E isso tudo quer dizer sobrepor o bem estar delas ao nosso, coisa que a natureza, perfeita que é, já ensina como condição essencial da maternidade/paternidade antes mesmo das criOnças nascerem. Somos pais em tempo integral há quase quatro anos e vivemos longe da família ou de qualquer ajuda para educá-los boa parte desse tempo. Traduzindo: estamos mortos com farofa! Mas essa foi nossa escolha desde a gravidez e talvez uma das mais bonitas e certeiras que já fizemos. E no começo deste ano o esgotamento bateu forte, mas tão forte, que realmente pensamos em matricular Nina e Tomé na escola. Talvez isso fosse sobrepor nosso bem estar ao deles e isso iria na direção contrária do que sempre seguimos. Mas, por outro lado, pais cansados e infelizes não conseguem ser pais completos, e isso também não condiz com a forma que escolhemos viver esse amor sem fim. Somos e seremos de corpo e alma sempre, nossos filhos são passagens de ida pra a plenitude.

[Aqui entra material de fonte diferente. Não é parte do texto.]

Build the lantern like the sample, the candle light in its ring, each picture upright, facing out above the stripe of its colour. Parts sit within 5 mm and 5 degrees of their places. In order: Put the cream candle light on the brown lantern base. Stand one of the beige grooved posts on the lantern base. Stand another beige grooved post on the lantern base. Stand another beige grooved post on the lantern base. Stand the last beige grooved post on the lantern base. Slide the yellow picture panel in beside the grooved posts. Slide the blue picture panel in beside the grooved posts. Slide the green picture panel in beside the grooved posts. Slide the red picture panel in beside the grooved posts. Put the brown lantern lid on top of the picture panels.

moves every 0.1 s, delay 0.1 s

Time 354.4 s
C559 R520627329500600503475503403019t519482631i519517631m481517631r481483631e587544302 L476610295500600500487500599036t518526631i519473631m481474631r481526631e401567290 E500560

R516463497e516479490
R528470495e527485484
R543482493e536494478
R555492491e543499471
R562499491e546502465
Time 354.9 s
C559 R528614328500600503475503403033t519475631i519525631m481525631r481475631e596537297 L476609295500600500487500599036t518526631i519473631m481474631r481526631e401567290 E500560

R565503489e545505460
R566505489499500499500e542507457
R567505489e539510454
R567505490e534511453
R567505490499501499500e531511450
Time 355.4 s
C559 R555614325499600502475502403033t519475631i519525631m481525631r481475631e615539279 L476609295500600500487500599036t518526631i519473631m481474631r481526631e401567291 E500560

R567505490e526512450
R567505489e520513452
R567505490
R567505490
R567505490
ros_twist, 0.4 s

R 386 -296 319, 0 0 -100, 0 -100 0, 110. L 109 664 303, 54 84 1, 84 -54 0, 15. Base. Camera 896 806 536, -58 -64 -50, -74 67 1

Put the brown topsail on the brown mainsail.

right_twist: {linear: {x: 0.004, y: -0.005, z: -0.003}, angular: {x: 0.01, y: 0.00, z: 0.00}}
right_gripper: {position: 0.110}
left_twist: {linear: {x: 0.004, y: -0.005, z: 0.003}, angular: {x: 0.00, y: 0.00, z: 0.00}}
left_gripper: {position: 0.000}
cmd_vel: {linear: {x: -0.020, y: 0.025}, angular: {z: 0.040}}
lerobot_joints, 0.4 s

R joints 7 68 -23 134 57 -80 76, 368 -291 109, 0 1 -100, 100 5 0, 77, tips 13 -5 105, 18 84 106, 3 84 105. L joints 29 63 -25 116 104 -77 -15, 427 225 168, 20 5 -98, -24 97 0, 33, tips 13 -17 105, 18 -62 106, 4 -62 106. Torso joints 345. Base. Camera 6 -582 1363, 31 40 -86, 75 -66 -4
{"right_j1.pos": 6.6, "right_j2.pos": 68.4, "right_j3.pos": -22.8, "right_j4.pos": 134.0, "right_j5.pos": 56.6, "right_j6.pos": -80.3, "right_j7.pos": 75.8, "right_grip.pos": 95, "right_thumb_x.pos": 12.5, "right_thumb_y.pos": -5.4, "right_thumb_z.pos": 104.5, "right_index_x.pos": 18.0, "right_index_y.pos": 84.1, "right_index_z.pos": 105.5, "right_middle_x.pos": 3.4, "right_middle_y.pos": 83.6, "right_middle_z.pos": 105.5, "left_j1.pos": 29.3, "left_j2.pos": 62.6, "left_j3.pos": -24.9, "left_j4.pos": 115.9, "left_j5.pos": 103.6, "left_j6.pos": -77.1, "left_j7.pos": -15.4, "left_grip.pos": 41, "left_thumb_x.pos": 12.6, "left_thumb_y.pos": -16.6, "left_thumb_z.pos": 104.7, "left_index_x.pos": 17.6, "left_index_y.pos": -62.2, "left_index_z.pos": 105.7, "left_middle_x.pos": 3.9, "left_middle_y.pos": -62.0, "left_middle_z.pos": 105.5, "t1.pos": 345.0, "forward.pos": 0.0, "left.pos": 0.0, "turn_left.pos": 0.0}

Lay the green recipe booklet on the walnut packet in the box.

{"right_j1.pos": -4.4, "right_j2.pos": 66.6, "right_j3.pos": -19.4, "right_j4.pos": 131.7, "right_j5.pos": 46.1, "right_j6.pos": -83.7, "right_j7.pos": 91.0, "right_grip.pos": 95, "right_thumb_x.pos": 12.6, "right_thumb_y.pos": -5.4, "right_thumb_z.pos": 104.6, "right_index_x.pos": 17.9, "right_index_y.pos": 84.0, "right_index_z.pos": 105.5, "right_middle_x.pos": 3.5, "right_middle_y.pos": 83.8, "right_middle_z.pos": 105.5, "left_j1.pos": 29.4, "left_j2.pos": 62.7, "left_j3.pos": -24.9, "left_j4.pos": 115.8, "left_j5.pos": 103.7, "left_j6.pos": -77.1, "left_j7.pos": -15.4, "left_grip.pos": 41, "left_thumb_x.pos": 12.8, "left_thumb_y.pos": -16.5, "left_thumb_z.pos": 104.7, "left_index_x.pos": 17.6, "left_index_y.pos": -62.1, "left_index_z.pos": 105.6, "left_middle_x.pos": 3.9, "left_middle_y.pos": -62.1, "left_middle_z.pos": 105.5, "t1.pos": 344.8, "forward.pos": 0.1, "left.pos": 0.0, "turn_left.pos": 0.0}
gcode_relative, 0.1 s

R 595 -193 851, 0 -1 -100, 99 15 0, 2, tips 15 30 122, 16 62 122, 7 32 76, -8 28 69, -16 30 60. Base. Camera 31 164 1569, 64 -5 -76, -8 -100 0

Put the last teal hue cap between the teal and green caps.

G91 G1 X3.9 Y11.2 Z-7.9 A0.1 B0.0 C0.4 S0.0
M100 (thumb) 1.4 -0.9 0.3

Então, como sempre fazemos, deixamos que Tomé e Nina respondessem à nossas inúmeras dúvidas de forma bem natural, mesmo sem saber que uma pergunta tão importante lhes foi feita. E, também como sempre fazem, estão nos trazendo respostas diárias que nos carregam pelas mãos rumo à uma certeza: não, eles não precisam de uma escola nesse momento!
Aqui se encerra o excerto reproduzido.